*Francisco Alexsandro Soares Alves
Um Amor de Swann, segundo parte de No Caminho de Swann, primeiro romance do ciclo Em Busca do Tempo Perdido, de Marcel Proust, contém análises magistrais sobre música e pintura. O capítulo centra-se em duas mulheres, a senhora Verdurin e Odette de Crécy. O narrador, nesse ponto do romance-rio, investiga os hábitos e os amores de Charles, da família Swann, clã que fascina o narrador, assim como, porem de maneira ainda mais arrebatada, o fascina os Guermantes.
Charles Swann é um rico judeu frequentador dos salões mais disputados de Paris e de Londres e membro do seleto Jockey Club parisiense, clube da elite judaica que organizara o maior escândalo do teatro oitocentista, aquele contra Wagner na estreia de seu Tannhäuser na capital francesa. O fracasso dessa ópera wagneriana foi comemorado por Meyerbeer, músico judeu influente nos círculos culturais de Paris e lamentado por Baudelaire e outros artistas dessa estirpe.
Swann frequenta também o salão da senhora Verdurin. Madame Verdurin é uma mulher com grande apreço pelas artes, porém, como nova rica, é afetada e, por vezes, superficial. Seu amor pela música wagneriana por vezes beira o histriônico. E é nesse salão que Swann conhece Odette de Crécy, com quem manterá um romance conturbado.
Através dessas duas mulheres, Proust evoca suas considerações sobre música e pintura. O salão dos Verdurin, dominado pela música alemã, Wagner e Beethoven sobretudo, é um retrato das fogueiras de vaidades e superficialidades presentes em qualquer meio social. Aqui, as aparências são sobrepostas à essência e o chique e o requintado por vezes assumem faces perversas.
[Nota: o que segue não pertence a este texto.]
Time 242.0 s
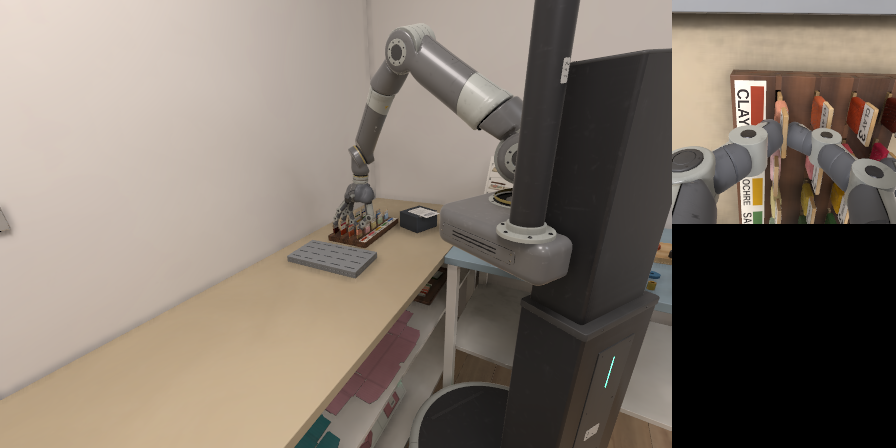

Essa perversidade, que é do gênero humano, não se expressa em atos escancaradamente ruins ou maus. Ele está nos detalhes. É no sorriso meio sem querer sorrir de alguns personagens, é no ato de não convidar um amigo para um passeio, a maldade está nos pequenos atos secretos e imperceptíveis, muitas vezes disfarçados pelo ambiente e pela festa. Mas é nesse ambiente de frivolidades mascaradas pela música e pela pintura, que surgem temas profundamente filosóficos. E Proust abre suas considerações de filosofia através da metafísica da música de Schopenhauer.
Essa parte é dominada pelas visões schopenhaurianas dessa arte. Muitas vezes Proust usa praticamente as mesmas descrições que o filósofo alemão usa em sua opus magna O Mundo como Vontade e Representação. Porque tanto Schopenhauer quanto Proust humanizam a música e mais ainda, humanizam a estética musical e a crítica em torno dessa arte. Explico.
Uma análise de uma partitura musical, tradicionalmente, tem a ver com a verificação de sua tonalidade, das relações entre os acordes, nas mudanças tonais: as modulações, com as dinâmicas, ritmos etc. com o que se costuma reunir numa expressão: a teoria musical.
Quando lemos O Mundo como Vontade e Representação, as análises musicais de Schopenhauer raramente tocam na teoria. Ele busca entender a música a partir de comparações com sentimentos e estados de espírito específicos. E é assim que Proust organiza suas considerações da arte de Euterpe.
A metafísica da música de Schopenhauer dominou o pensamento burguês oitocentista e encontrou terreno fértil na Paris de fim de século. Ora, Paris sempre foi uma cidade literária! Essa filosofia foi uma benção aos cérebros parisienses, que segundo alguns musicólogos, sempre procurou domar a música pela palavra.
Vejam esse excerto do texto de Proust, de sabor docemente schopenhauriano. Swann está fascinado com uma frase melódica de uma sonata (a tradução e a página serão sempre da edição da Nova Fronteira, com tradução de Fernando Py): “E ela era tão particular, tinha um charme tão individual e que nenhuma outra poderia substituir, que aquilo foi para Swann como se houvesse encontrado num salão amigo uma pessoa que admirava na rua e desesperava de encontrar de novo. Por fim, a frase se afastou, indicadora, cuidadosa, por entre as ramificações de seu perfume, deixando no rosto de Swann o reflexo de seu sorriso” (página 184). Esta frase musical, do Andante da Sonata para Piano e Violino, de Vinteuil, também personagem de Proust, marcará a obsessão de Swann em torno de Odette de Crécy. Será o leitmotif dessa paixão.
Outro momento bastante schopenhauriano:“Ele começava com os trêmulos dos sustenidos no violino, que durante alguns compassos era só o que se ouvia (…) mas Swann julgava distinguir ali agora um tom de desencanto. O trecho musical parecia conhecer aquela felicidade, cujo caminho mostrava, era vã. Em sua graça leve, possuía algo de completo, como o desinteresse que se sucede à mágoa” (página 189).